Management of patients with ASAH is a true therapeutic challenge. Nevertheless, mortality has decreased in the past decade, probably as a result of early treatment and the introduction of new neuroimaging and surgical techniques. However, an estimated 20% of all surviving patients with ASAH will be partially or completely dependent (mRS scores 4 and 5) at 12 months, and this figure is in line with our results.8,9 Several factors have been associated with poor outcomes, including advanced age, female sex, and race or skin colour.3,8,10 Although results from our study were similar overall, we found no statistically significant associations between outcome and race or skin colour, a finding that may be due to Cuba's sizeable multiracial population.

Other factors associated with poor outcomes, as identified by this and other studies, are hyperglycaemia, systolic arterial hypertension, and poor clinical status at admission (WFNS grade ≤IV).3,9,11,12 Poor outcome was linked not only to hyperglycaemia as a metabolic disorder, but also to blood sugar fluctuations; a recent study found an association between glucose variability and cerebral metabolic distress and mortality.13 Systolic arterial hypertension >160mmHg was independently associated with poor outcome; however, we did not analyse whether or not this was due to its association with rebleeding.
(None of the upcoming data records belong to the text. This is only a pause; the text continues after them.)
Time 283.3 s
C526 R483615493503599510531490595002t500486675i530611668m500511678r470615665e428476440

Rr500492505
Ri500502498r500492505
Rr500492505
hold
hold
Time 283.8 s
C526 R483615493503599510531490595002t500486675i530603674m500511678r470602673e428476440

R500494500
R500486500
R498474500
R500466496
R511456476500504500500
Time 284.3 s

The same was true for clinical status at admission (WFNS), vasospasm, and grades 3 and 4 on the Fisher CT grading scale. In our view, poor outcomes are more likely to result from multiple factors than from single factors, considering that patients with larger haemorrhages usually have a poorer clinical status and are more likely to experience rebleeding, hydrocephalus, vasospasm, and more severe surgical complications.
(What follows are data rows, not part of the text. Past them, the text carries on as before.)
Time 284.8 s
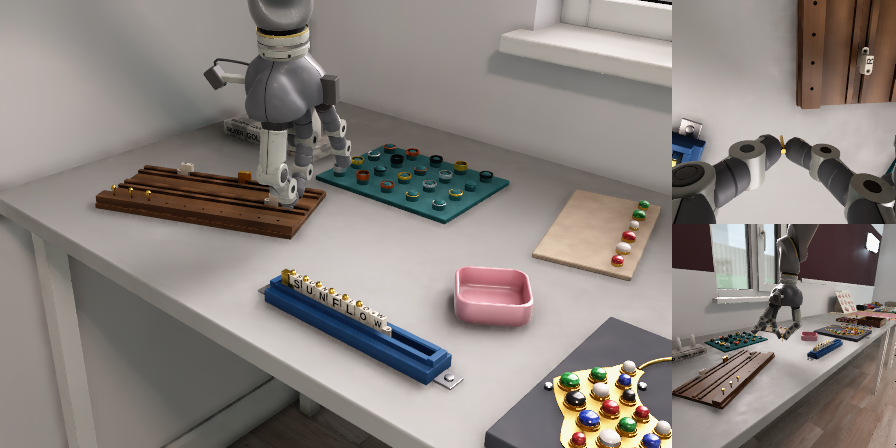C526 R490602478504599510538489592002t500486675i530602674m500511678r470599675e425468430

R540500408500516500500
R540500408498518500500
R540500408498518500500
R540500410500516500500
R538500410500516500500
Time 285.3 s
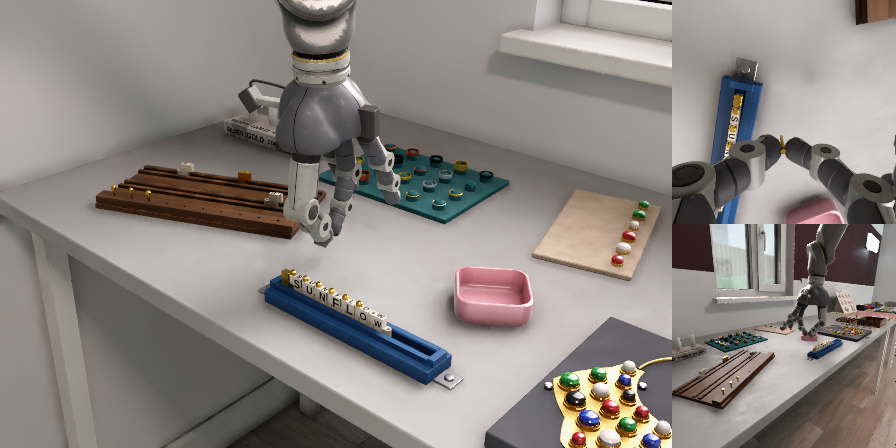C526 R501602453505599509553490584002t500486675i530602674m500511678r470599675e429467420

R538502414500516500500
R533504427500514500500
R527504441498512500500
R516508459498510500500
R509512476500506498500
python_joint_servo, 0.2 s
The complications found to act as independent predictors of poor outcome were respiratory sepsis, electrolyte imbalances, hydrocephalus, rebleeding, symptomatic vasospasm, stroke, and recurrent bleeding. These results are in line with the literature.2,3,9,14,15 According to some studies, rebleeding is one of the complications with the highest rates of poor outcome and mortality15; surgery should therefore be carried out as early as possible. However, this is no easy task. In contrast with other studies,3,9 ours found no association between sepsis and patient outcome. We feel that having several conditions with different levels of severity (CNS sepsis, phlebitis) into the same category may have biased our results. Complications are certainly one of the factors with the most impact on patient outcomes: according to our analysis, absence of complications was associated with good outcome. In our view, poor outcome in patients requiring mechanical ventilation and admission to the intensive care unit was due to greater disease severity rather than to errors in care in this unit.
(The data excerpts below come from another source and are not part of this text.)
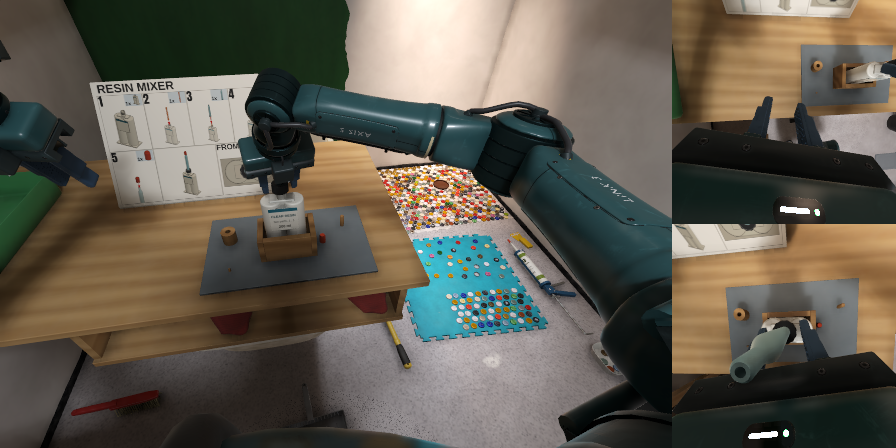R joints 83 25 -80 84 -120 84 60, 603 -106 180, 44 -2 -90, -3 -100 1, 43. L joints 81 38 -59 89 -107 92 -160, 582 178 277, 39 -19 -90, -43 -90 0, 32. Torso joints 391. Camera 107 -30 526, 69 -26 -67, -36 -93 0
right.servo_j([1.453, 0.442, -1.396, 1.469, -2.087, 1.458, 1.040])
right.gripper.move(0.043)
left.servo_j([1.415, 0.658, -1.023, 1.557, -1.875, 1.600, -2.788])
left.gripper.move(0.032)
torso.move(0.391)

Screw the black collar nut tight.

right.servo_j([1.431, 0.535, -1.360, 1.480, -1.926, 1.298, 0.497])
Our study has a number of limitations, including its retrospective observational design and the fact that outcome is influenced by a wide range of factors in addition to those variables included in our study. Furthermore, in our series endovascular treatment was only administered in the last 4 years, which may have biased our results. Likewise, multivariate analysis may also have introduced biases.

In conclusion, our results support the idea that the outcome of ASAH is influenced by a number of factors including age, sex, clinical status at admission to the SU, imaging features (Fisher CT grading scale), blood pressure, blood glucose levels, and such complications as electrolyte imbalances, hydrocephalus, rebleeding, vasospasm, and recurrent bleeding.

This study has received no funding of any kind, whether for research or for manuscript publication.

The authors have no conflicts of interest to declare.